The bridge is not exactly balanced in either case. Consequently there will be a non-zero PD between points A and B. The value of this PD is affected by the internal resistance of the cell, which will reduce its terminal PD, and therefore the PD across AB.

So I think the answer is that the PD between A and B, and therefore the reading on the voltmeter, does change when the internal resistance of the cell increases. I do not think "approximately balanced" is good enough to avoid confusion in an examination.

Futhermore, the question says "Explain without calculation..." I do not see how it is possible from the previous calculations to conclude, "without (further) calculation", that the bridge is "approximately balanced" - which is the only case in which a change in the terminal PD of the cell would not affect the voltmeter reading.

The increase in the resistance of the probe in Q 4.5 is also very confusing : are we to assume this increase applies in the bridge circuit, or that it is a hypothetical change?

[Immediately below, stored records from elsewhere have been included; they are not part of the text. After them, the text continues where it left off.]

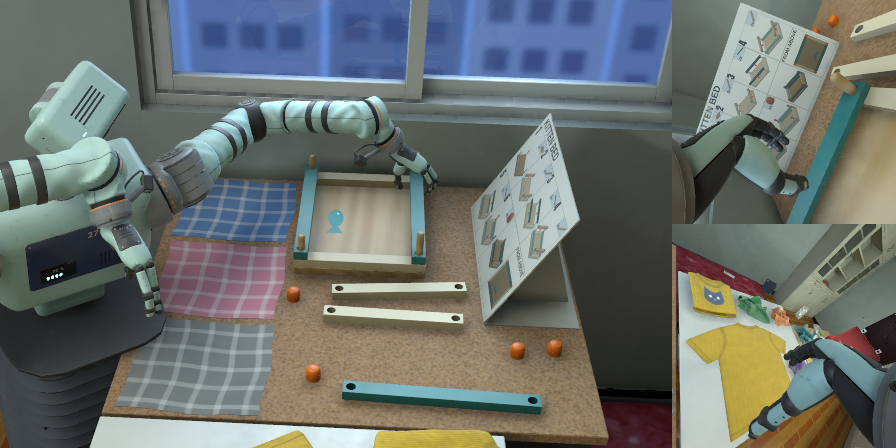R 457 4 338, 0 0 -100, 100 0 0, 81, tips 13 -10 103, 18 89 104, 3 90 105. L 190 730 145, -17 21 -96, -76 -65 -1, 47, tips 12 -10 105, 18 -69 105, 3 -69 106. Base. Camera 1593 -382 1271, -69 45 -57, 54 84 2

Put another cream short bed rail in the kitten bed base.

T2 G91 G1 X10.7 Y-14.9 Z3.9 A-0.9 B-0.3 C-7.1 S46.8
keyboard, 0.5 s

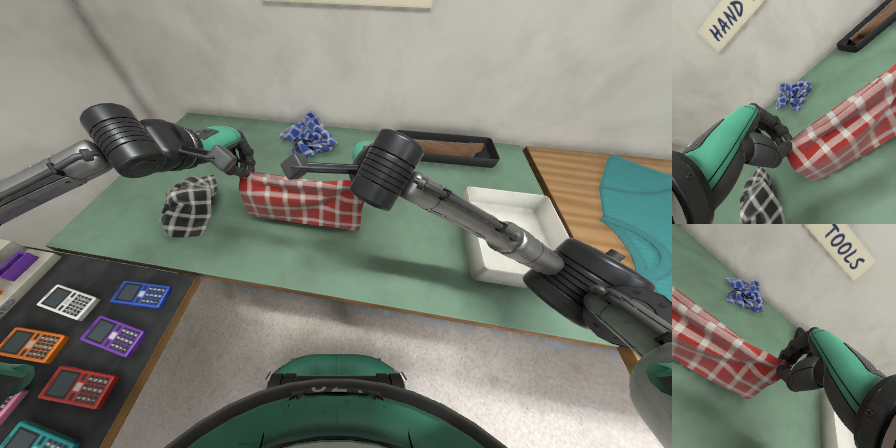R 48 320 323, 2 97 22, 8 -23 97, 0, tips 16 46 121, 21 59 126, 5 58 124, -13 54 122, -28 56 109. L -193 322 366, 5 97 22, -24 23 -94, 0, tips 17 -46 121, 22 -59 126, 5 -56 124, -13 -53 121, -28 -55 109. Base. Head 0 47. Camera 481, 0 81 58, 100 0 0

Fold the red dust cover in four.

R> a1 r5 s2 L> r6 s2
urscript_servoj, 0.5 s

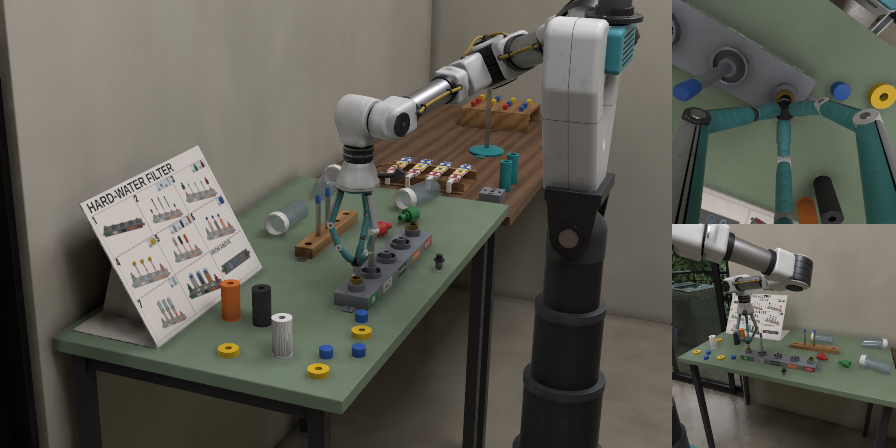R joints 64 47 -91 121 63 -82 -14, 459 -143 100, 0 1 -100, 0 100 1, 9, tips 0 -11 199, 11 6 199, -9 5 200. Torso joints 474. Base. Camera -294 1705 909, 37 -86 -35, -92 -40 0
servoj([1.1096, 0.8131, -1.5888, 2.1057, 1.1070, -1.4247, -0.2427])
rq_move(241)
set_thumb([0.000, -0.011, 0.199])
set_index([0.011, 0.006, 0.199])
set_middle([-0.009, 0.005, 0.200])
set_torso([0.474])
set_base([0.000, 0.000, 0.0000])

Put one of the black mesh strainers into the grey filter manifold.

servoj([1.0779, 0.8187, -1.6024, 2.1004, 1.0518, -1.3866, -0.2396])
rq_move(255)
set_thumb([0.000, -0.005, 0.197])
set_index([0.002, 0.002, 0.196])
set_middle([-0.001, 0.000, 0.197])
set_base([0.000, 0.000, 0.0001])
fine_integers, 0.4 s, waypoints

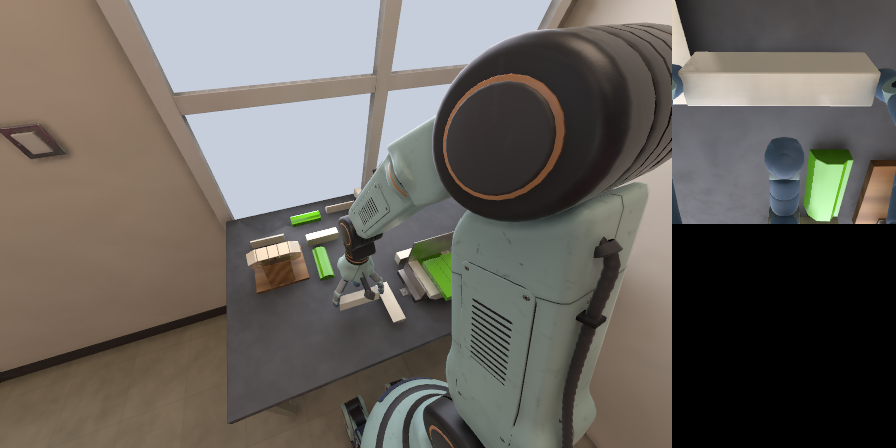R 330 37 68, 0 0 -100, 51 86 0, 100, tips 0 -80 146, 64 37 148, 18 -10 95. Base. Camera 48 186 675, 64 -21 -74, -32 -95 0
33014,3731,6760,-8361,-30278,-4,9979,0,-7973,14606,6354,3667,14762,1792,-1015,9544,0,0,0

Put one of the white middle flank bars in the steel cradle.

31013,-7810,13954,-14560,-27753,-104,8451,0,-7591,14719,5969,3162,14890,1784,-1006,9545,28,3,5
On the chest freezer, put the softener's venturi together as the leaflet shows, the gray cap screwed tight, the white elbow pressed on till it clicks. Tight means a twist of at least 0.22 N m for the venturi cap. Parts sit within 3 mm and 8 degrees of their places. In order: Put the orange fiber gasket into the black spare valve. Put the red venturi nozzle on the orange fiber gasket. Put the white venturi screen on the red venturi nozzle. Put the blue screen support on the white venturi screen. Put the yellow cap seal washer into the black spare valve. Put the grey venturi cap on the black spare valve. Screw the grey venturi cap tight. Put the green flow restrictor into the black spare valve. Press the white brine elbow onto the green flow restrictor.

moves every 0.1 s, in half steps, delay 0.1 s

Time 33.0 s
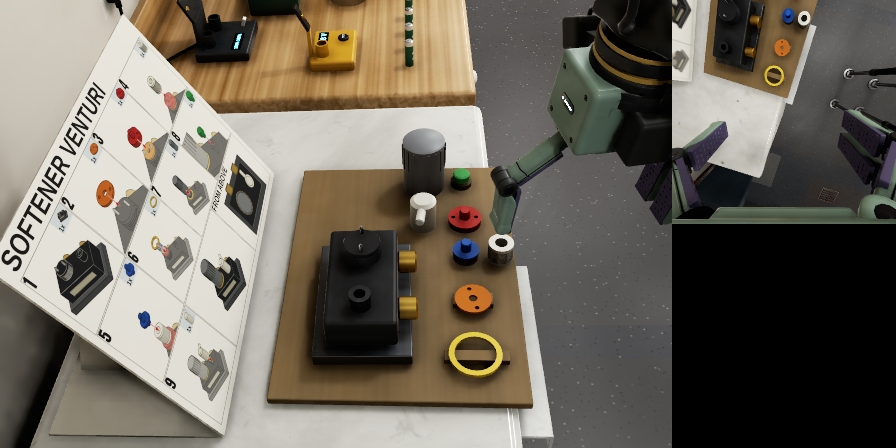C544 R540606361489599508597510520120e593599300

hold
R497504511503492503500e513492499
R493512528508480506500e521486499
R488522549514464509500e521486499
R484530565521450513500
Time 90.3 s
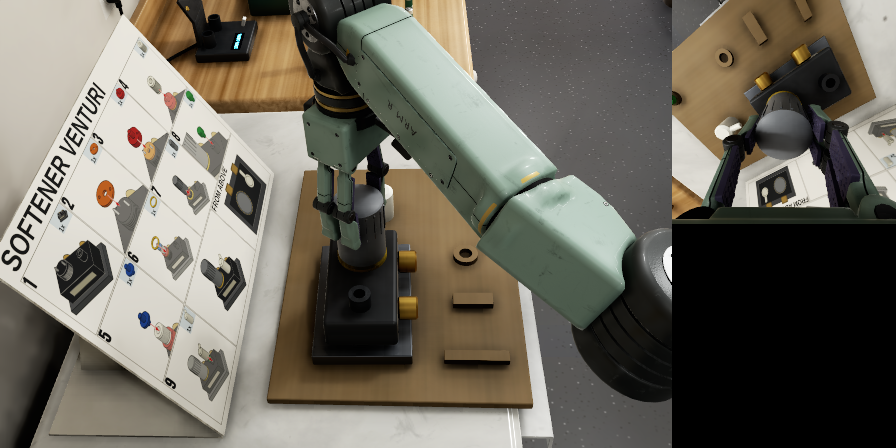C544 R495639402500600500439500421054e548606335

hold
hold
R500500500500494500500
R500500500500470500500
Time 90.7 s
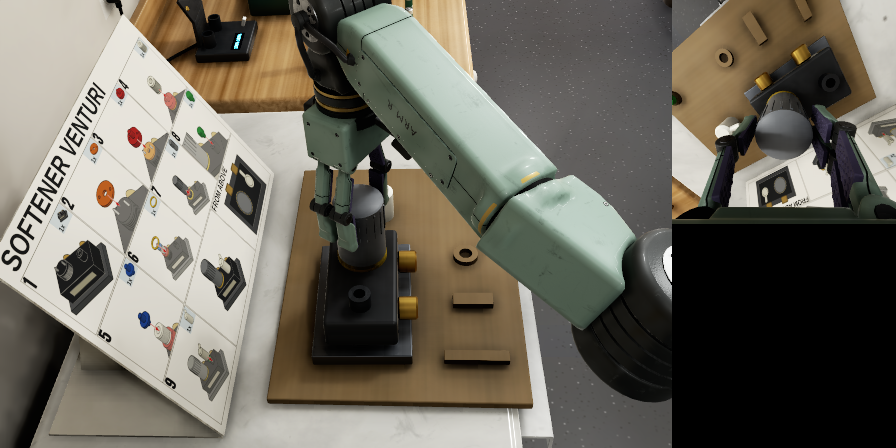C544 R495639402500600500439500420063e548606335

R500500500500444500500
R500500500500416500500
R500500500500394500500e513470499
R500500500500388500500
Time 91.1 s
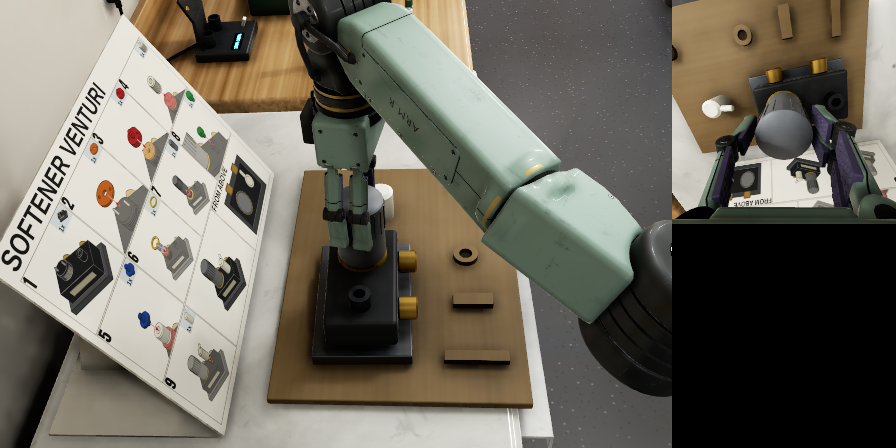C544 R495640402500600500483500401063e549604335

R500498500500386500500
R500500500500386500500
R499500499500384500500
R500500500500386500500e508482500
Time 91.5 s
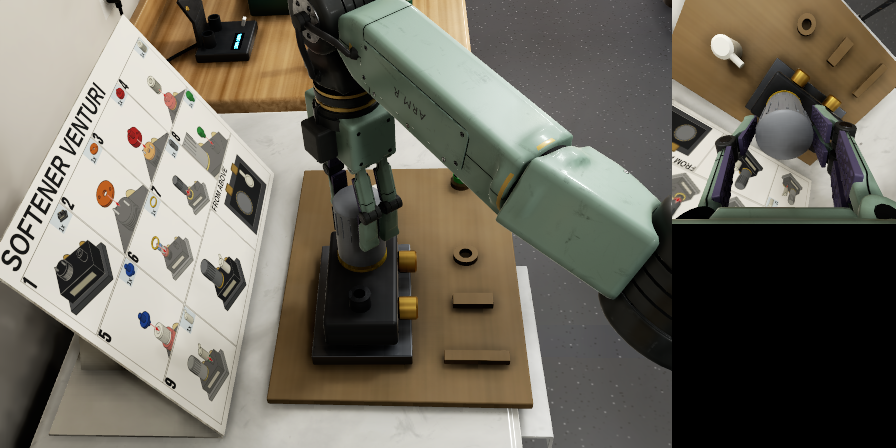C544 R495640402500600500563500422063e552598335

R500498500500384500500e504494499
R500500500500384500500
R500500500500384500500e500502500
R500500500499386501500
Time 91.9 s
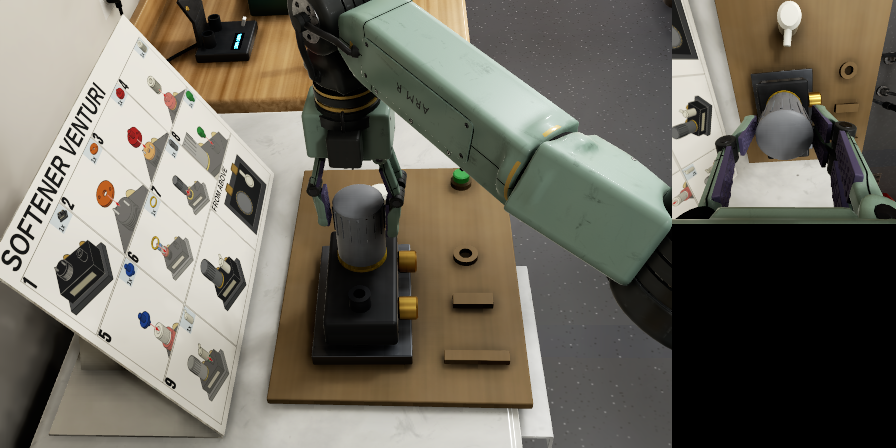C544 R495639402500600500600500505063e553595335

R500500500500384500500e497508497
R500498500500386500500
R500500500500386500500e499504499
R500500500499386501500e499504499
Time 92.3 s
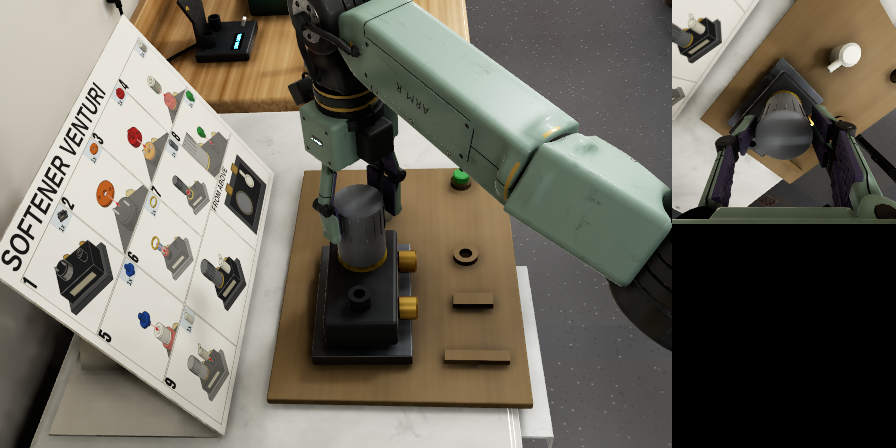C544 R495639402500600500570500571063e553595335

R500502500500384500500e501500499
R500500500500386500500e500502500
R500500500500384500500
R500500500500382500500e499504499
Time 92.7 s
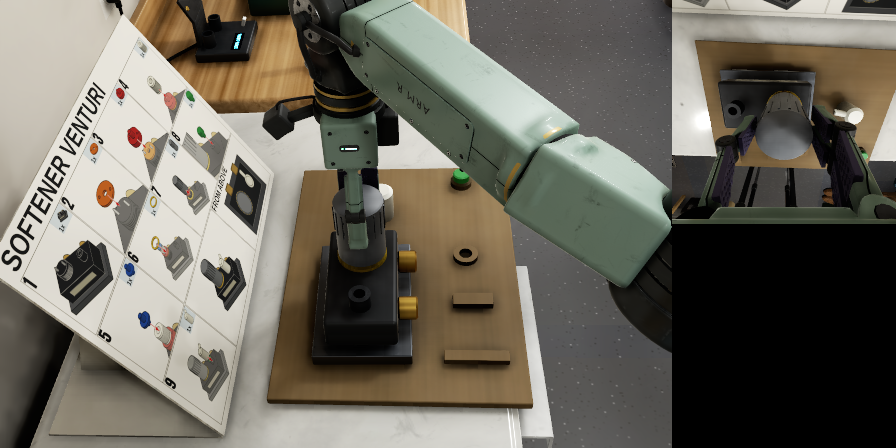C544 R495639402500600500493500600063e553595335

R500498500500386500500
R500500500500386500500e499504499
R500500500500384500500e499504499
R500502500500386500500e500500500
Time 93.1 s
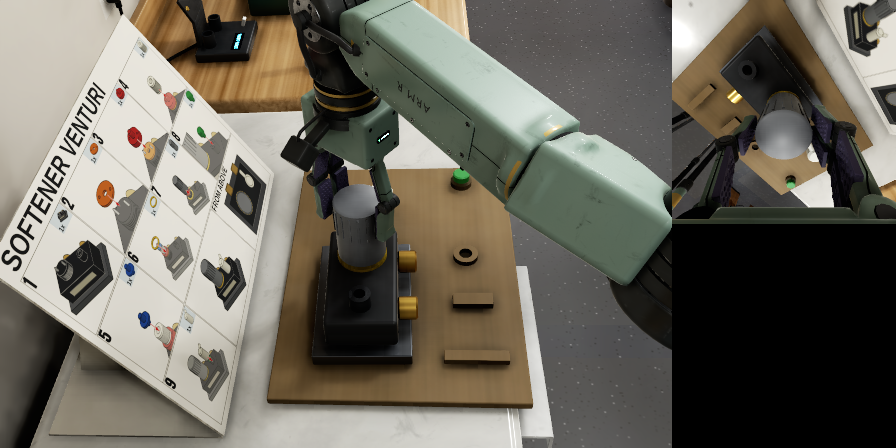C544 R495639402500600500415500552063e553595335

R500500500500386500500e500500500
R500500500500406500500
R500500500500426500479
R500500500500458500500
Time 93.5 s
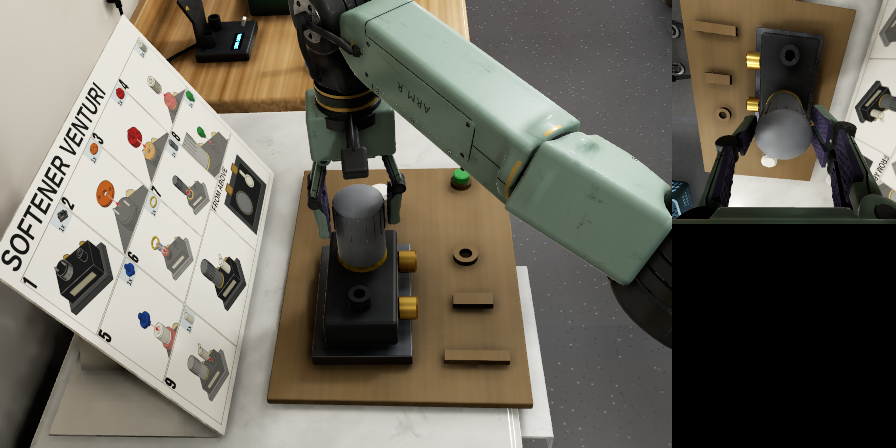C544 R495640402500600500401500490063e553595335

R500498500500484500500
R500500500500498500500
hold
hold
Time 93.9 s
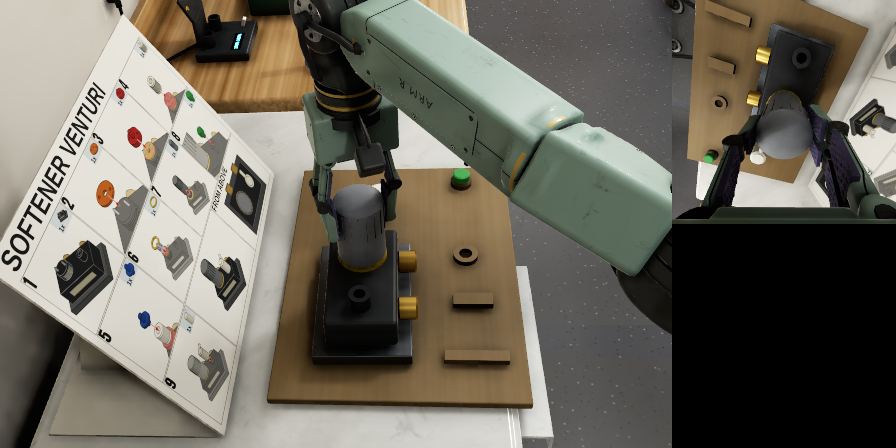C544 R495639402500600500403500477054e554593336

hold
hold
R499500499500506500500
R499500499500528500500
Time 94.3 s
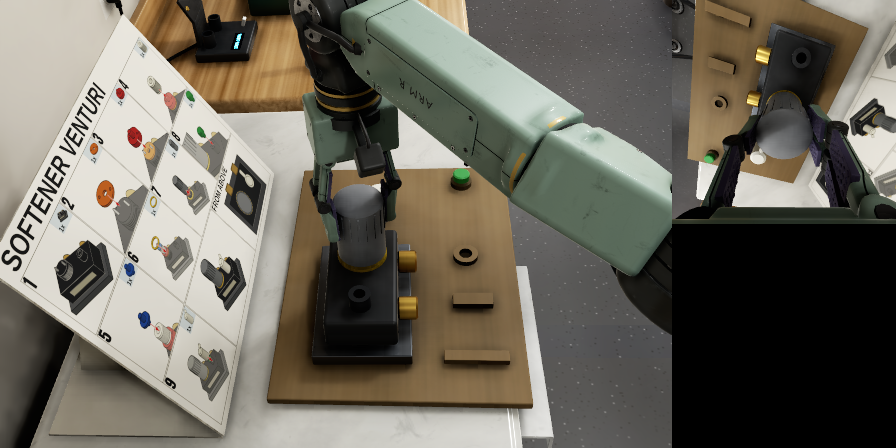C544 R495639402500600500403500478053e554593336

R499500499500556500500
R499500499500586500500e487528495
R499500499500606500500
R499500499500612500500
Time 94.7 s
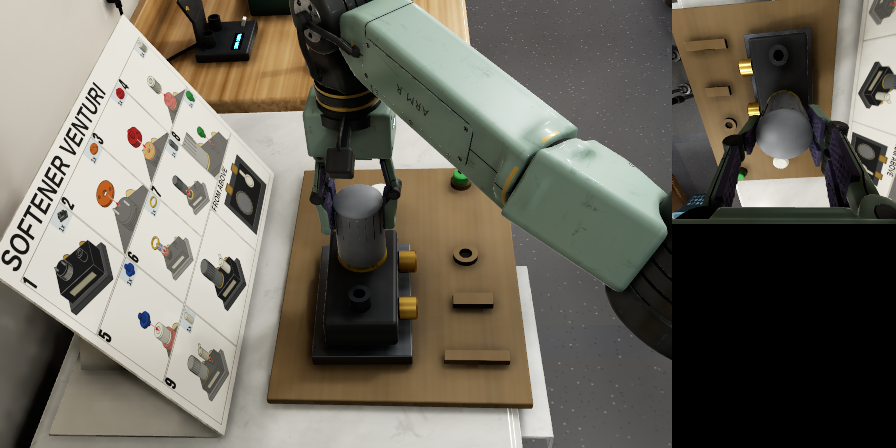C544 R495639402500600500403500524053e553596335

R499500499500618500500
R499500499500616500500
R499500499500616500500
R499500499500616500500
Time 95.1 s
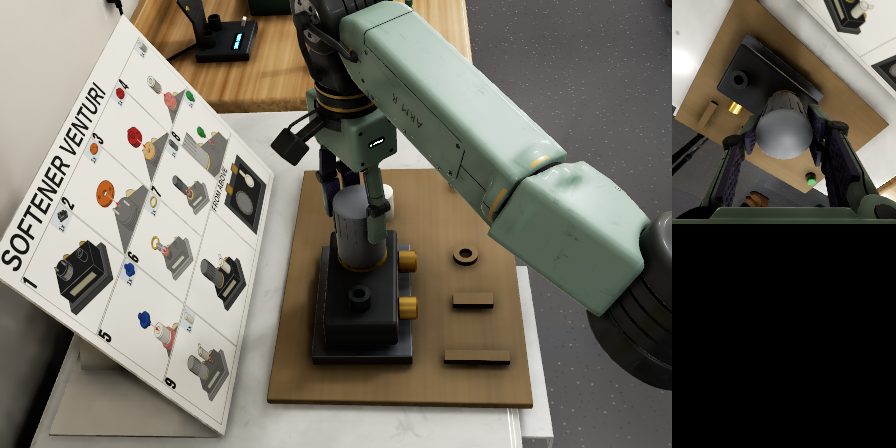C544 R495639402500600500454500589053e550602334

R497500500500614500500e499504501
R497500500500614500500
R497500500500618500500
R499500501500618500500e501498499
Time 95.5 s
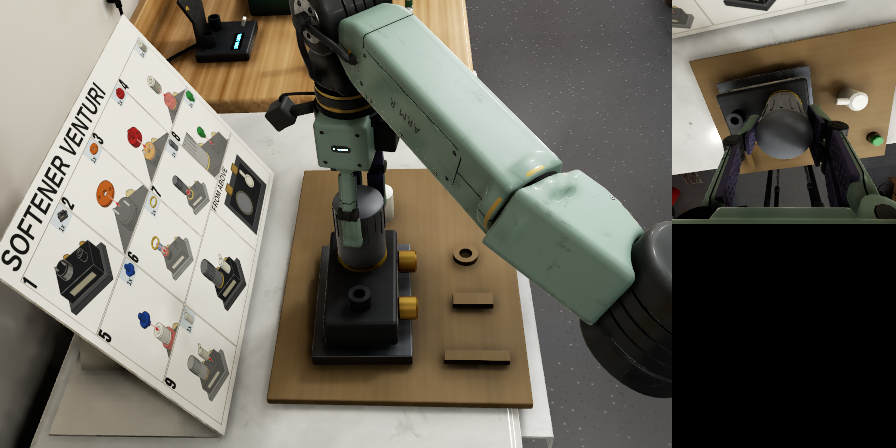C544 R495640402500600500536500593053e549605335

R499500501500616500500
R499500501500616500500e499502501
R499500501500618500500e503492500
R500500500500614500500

It appears to me that the question is faulty and should not have gotten onto the examination paper. The fact which it asks you to explain (that the reading on the voltmeter "does not change") is not true and it is not obvious how anyone could know whether or not it is true "without further calculation". For an examination board with such a high reputation, this is very poor.

AQA has admitted faults previously, eg in June 2015, but I cannot find any acknowledgement of error in this case.

The mark scheme acknowledges that the bridge is not exactly balanced, and suggests that since the PD across AB is "very small" the voltmeter may not be sensitive enough to to detect the change. A very sensitive voltmeter or galvanometer is usually used in Wheatstone bridge measurements. The question gives no hint that the voltmeter might lack sensitivity, such as by asking why the voltmeter reading "might not" change, or that the change "might not be detected, instead of "does not change", which implies it will not change for any voltmeter.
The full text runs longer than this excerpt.